Cherry Tomato Focaccia
Summer is winding down here in the Northeast U.S., but I’ve still got plenty of teensy cherry tomatoes ripening on the vine in my garden. These mini cherry tomatoes are perfect atop a focaccia, although you could certainly use regular-sized cherry tomatoes instead. The basic no-knead focaccia recipe comes from Bon Appetit, and I added the tomatoes and rosemary. Feel free to try other herbs, such as thyme or oregano if rosemary isn’t to your liking.

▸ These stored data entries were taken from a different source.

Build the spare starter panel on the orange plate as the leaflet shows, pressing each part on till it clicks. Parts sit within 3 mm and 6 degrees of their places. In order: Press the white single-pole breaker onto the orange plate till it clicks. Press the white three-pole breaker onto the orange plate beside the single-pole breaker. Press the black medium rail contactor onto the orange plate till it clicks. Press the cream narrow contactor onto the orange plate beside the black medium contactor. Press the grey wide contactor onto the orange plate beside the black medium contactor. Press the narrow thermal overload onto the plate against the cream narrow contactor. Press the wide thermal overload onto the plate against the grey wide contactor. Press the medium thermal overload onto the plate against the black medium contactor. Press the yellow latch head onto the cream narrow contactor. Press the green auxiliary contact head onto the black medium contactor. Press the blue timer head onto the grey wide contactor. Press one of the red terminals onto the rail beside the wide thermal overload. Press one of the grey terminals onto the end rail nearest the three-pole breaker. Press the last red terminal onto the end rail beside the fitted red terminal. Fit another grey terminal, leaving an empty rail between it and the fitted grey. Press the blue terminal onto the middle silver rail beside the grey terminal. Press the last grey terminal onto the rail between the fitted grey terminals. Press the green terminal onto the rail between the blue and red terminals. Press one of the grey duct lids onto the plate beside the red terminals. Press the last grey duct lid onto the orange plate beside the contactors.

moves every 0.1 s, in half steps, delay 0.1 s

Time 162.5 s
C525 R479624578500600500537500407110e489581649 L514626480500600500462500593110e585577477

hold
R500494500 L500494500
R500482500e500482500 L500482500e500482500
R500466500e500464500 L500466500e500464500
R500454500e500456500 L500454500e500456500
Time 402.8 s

The hardest part of this recipe is stretching the dough across the pan. It keeps wanting to spring back, but be persistent and keep pressing and stretching until it reaches all the edges. (NOT TRUE – SEE UPDATE BELOW)
UPDATE: Let the dough rise a second time in the pan BEFORE trying to stretch it out. It works much much better that way. This is a photo of the dough when I tried to stretch it out before letting it rise a second time. It worked, but it’s much better to let the blob of dough sit in the pan to rise a second time before pressing it out.
This is a photo of the dough after it had risen a second time. Only then, did I try to stretch it while in the pan, and it had already stretched nearly to all the edges by itself. After it had risen, and I stretched it the rest of the way into the corners of the pan, I dimpled it with fingers that were wet with a little olive oil.
Then I scattered the tomatoes, minced rosemary and kosher salt on top, with another little drizzle of olive oil.
Bake it in a 450 degree F. oven for about 20 minutes to a half hour, or until lightly golden.
The recipe makes enough for a crowd, so if you can’t eat it all the same day it’s baked, it’s best to freeze the leftovers and reheat another day.
Bon Appetit’s recipe calls for a brush of melted butter on top, but I prefer to drizzle with a bit more olive oil and sea salt, Pour yourself a nice drink, and enjoy a slice of this focaccia as a perfect accompaniment.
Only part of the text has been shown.